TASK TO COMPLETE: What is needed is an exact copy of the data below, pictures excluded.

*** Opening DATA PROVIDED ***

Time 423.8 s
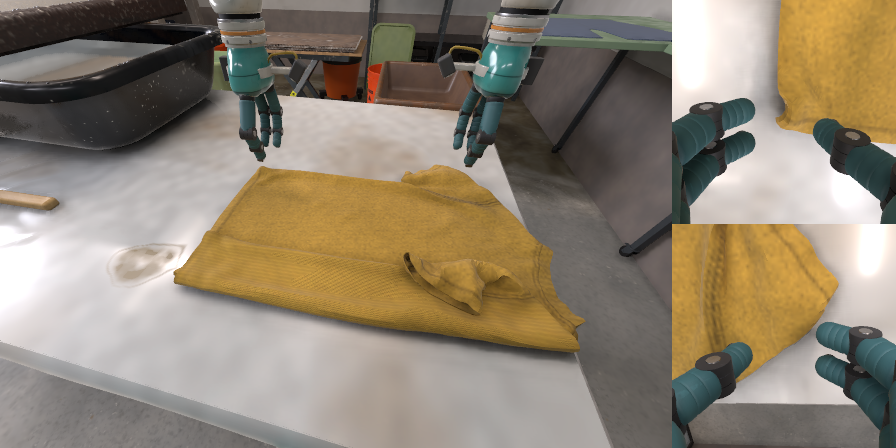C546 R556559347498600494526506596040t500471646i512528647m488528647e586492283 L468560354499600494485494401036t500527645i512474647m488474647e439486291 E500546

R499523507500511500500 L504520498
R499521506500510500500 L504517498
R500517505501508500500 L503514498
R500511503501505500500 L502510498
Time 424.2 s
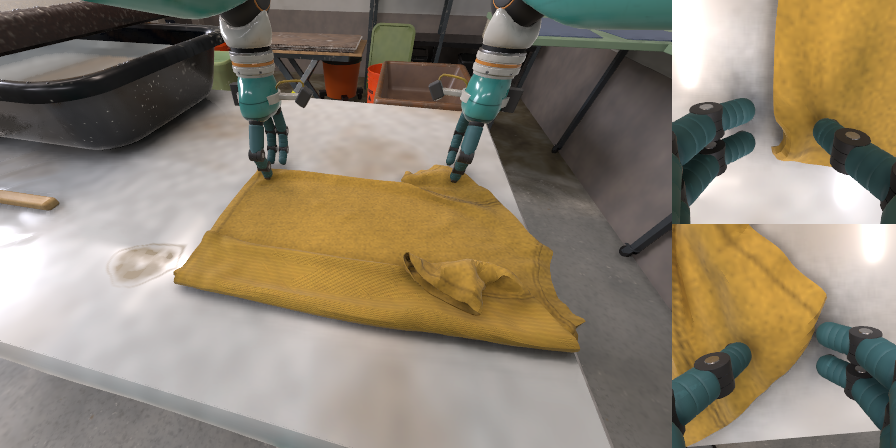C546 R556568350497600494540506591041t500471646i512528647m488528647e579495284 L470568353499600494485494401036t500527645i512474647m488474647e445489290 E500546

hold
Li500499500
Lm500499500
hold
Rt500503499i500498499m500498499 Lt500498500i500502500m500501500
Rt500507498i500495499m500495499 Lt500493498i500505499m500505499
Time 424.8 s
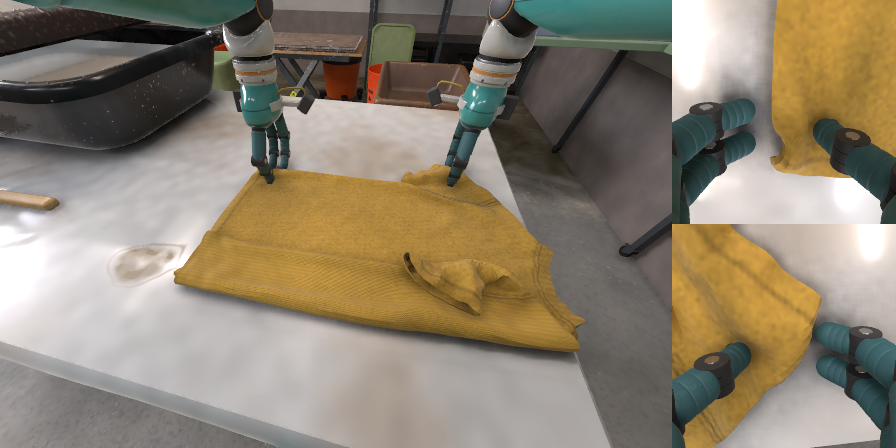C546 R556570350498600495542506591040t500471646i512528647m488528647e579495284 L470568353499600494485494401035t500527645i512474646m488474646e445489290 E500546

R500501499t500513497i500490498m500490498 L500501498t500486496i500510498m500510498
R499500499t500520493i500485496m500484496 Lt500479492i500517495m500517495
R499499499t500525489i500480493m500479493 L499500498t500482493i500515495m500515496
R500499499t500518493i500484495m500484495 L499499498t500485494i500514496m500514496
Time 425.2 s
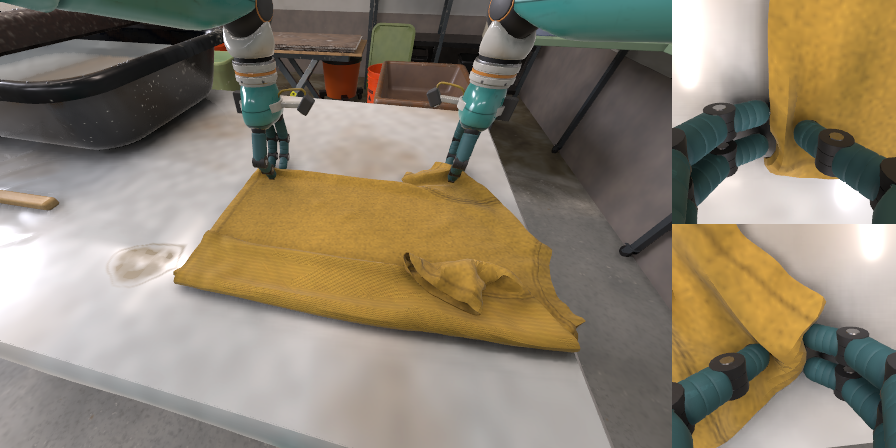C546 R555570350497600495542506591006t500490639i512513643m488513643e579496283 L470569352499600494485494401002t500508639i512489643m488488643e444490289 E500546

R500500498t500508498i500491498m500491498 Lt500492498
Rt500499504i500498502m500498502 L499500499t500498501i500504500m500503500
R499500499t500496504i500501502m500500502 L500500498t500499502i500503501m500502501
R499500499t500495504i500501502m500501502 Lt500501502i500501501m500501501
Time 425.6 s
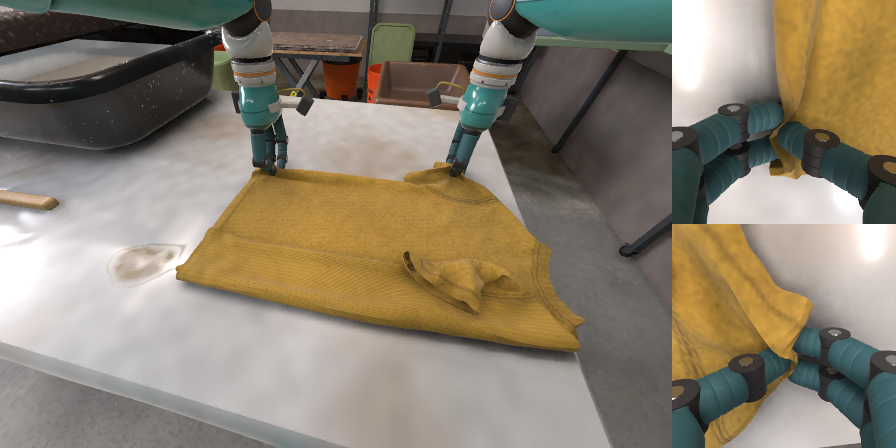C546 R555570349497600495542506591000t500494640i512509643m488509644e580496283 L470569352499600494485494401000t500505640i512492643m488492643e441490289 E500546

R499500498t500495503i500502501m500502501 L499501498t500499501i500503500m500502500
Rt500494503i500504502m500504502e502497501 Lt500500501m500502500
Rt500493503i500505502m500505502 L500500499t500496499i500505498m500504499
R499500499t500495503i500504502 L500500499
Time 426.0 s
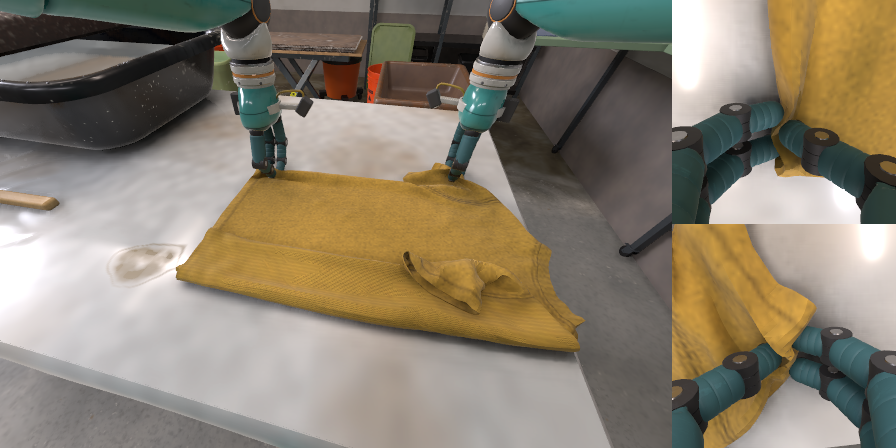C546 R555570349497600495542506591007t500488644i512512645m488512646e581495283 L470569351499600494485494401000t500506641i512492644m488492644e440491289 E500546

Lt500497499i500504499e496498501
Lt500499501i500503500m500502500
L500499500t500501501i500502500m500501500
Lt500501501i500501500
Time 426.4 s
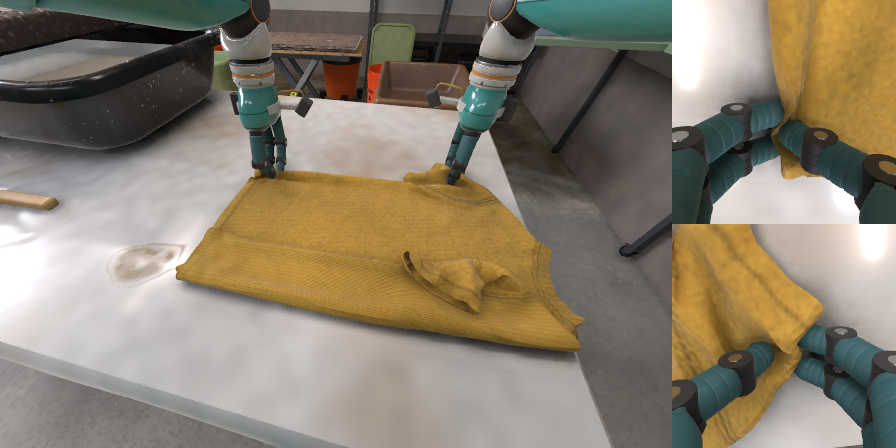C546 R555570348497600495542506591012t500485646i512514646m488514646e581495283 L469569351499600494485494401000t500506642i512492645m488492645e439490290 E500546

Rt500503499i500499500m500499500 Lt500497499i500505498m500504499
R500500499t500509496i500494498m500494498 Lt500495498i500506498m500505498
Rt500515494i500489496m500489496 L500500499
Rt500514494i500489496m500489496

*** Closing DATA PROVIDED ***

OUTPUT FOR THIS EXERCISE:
Time 423.8 s
C546 R556559347498600494526506596040t500471646i512528647m488528647e586492283 L468560354499600494485494401036t500527645i512474647m488474647e439486291 E500546

R499523507500511500500 L504520498
R499521506500510500500 L504517498
R500517505501508500500 L503514498
R500511503501505500500 L502510498
Time 424.2 s
C546 R556568350497600494540506591041t500471646i512528647m488528647e579495284 L470568353499600494485494401036t500527645i512474647m488474647e445489290 E500546

hold
Li500499500
Lm500499500
hold
Rt500503499i500498499m500498499 Lt500498500i500502500m500501500
Rt500507498i500495499m500495499 Lt500493498i500505499m500505499
Time 424.8 s
C546 R556570350498600495542506591040t500471646i512528647m488528647e579495284 L470568353499600494485494401035t500527645i512474646m488474646e445489290 E500546

R500501499t500513497i500490498m500490498 L500501498t500486496i500510498m500510498
R499500499t500520493i500485496m500484496 Lt500479492i500517495m500517495
R499499499t500525489i500480493m500479493 L499500498t500482493i500515495m500515496
R500499499t500518493i500484495m500484495 L499499498t500485494i500514496m500514496
Time 425.2 s
C546 R555570350497600495542506591006t500490639i512513643m488513643e579496283 L470569352499600494485494401002t500508639i512489643m488488643e444490289 E500546

R500500498t500508498i500491498m500491498 Lt500492498
Rt500499504i500498502m500498502 L499500499t500498501i500504500m500503500
R499500499t500496504i500501502m500500502 L500500498t500499502i500503501m500502501
R499500499t500495504i500501502m500501502 Lt500501502i500501501m500501501
Time 425.6 s
C546 R555570349497600495542506591000t500494640i512509643m488509644e580496283 L470569352499600494485494401000t500505640i512492643m488492643e441490289 E500546

R499500498t500495503i500502501m500502501 L499501498t500499501i500503500m500502500
Rt500494503i500504502m500504502e502497501 Lt500500501m500502500
Rt500493503i500505502m500505502 L500500499t500496499i500505498m500504499
R499500499t500495503i500504502 L500500499
Time 426.0 s
C546 R555570349497600495542506591007t500488644i512512645m488512646e581495283 L470569351499600494485494401000t500506641i512492644m488492644e440491289 E500546

Lt500497499i500504499e496498501
Lt500499501i500503500m500502500
L500499500t500501501i500502500m500501500
Lt500501501i500501500
Time 426.4 s
C546 R555570348497600495542506591012t500485646i512514646m488514646e581495283 L469569351499600494485494401000t500506642i512492645m488492645e439490290 E500546

Rt500503499i500499500m500499500 Lt500497499i500505498m500504499
R500500499t500509496i500494498m500494498 Lt500495498i500506498m500505498
Rt500515494i500489496m500489496 L500500499
Rt500514494i500489496m500489496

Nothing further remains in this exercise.